Les termes « vêtements de travail » et « EPI » sont souvent utilisés comme s’ils signifiaient la même chose.
Non.
Et pour les entreprises qui achètent des vêtements de travail en Europe, cette différence compte.
Un vêtement peut être conçu pour le travail sans pour autant constituer un équipement de protection individuelle.
Une veste de chef, un uniforme de service ou une chemise de travail standard, par exemple, peuvent être considérés comme de simples vêtements de travail. Ils deviennent des EPI (équipements de protection individuelle) lorsqu'ils sont conçus pour protéger le porteur contre des risques spécifiques pour sa santé ou sa sécurité. C'est la définition de base énoncée dans le règlement européen relatif aux EPI.
Pensez à une simple veste de travail.
Si son objectif principal est d'identifier les employés ou de fournir des vêtements de travail pratiques, il ne s'agit pas automatiquement d'un EPI.
Mais si le vêtement est spécifiquement destiné à protéger celui qui le porte contre un danger reconnu — tel que la chaleur, l'exposition à des produits chimiques, le risque électrostatique ou une visibilité réduite — il entre dans une catégorie réglementaire très différente.
Cela signifie que la question n'est pas simplement :
« Est-ce que ça ressemble à un vêtement de travail de protection ? »
C'est:
« Quelle protection ce vêtement est-il réellement censé offrir ? »
Dès lors qu'un vêtement relève de la réglementation relative aux EPI, les exigences vont au-delà de la simple fabrication correcte du vêtement.
Le produit doit satisfaire aux exigences applicables en matière de santé et de sécurité, et les EPI mis sur le marché de l'UE sont soumis au cadre d'évaluation de la conformité et de marquage CE en vigueur. La Commission européenne tient également à jour les normes harmonisées et les lignes directrices relatives aux EPI.

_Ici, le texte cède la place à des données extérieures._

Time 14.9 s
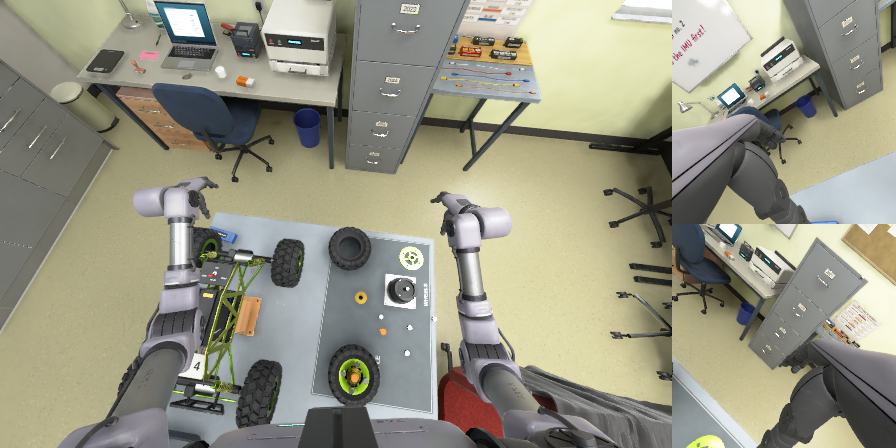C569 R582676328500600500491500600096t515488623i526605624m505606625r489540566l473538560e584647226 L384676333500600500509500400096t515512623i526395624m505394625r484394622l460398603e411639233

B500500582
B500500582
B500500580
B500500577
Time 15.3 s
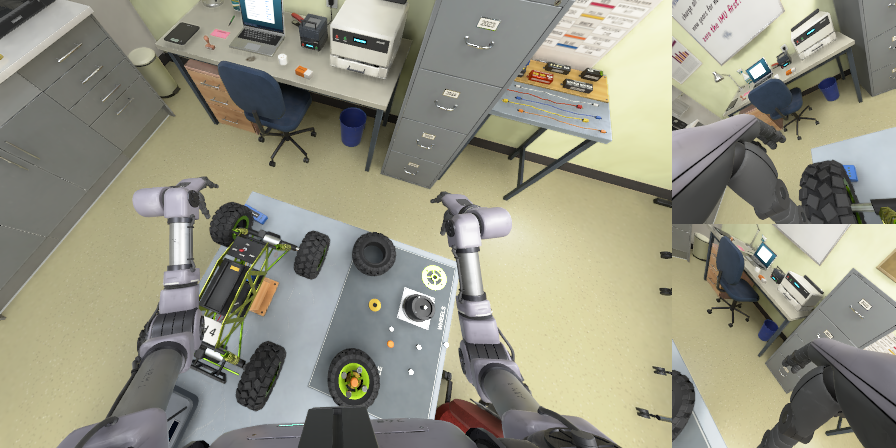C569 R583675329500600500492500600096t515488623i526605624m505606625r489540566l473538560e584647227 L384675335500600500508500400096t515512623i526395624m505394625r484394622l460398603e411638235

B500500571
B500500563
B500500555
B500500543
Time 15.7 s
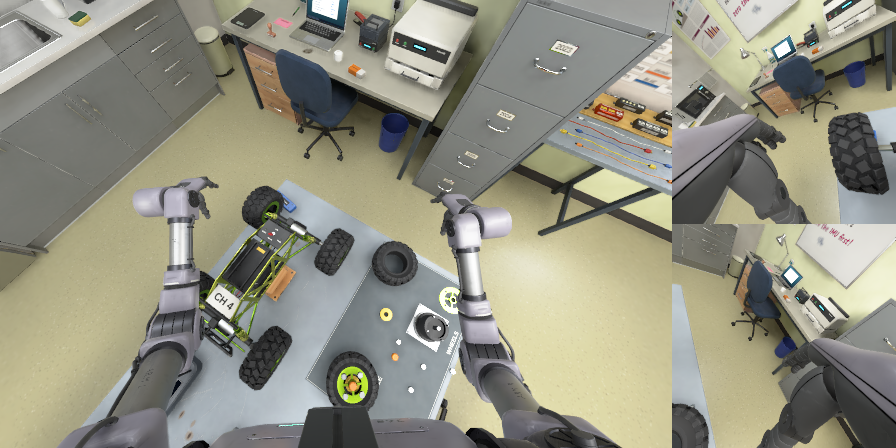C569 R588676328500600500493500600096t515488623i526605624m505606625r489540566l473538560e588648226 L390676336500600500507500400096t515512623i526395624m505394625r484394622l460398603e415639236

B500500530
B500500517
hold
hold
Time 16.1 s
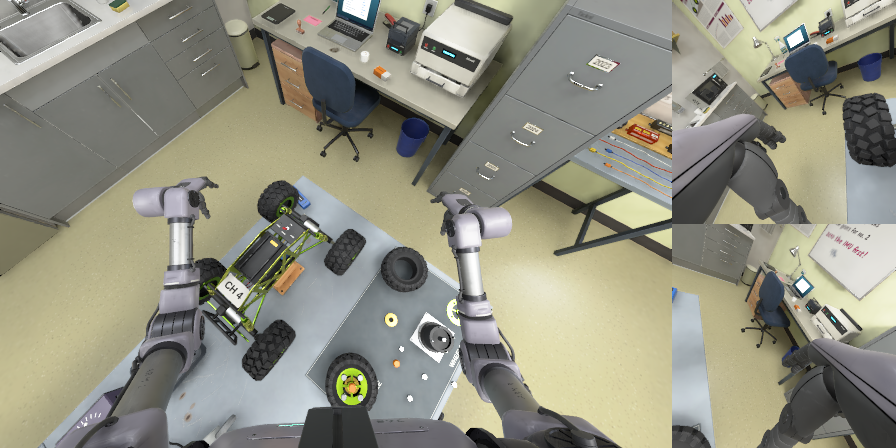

C’est pourquoi deux vêtements d’apparence très similaire peuvent impliquer des exigences d’achat totalement différentes.
Il suffit parfois de se conformer au cahier des charges de l'uniforme de l'entreprise.
L'autre peut nécessiter une documentation technique, une évaluation de la conformité et des performances de protection spécifiques.
Lors de l'évaluation d'un nouveau style de vêtements de travail, ne commencez pas par :
« Est-ce un vêtement de travail ou un équipement de protection individuelle ? »
Commencez par :
« Contre quel risque ce vêtement est-il réellement censé protéger ? »
Cette réponse détermine bien plus que le nom figurant sur la fiche produit.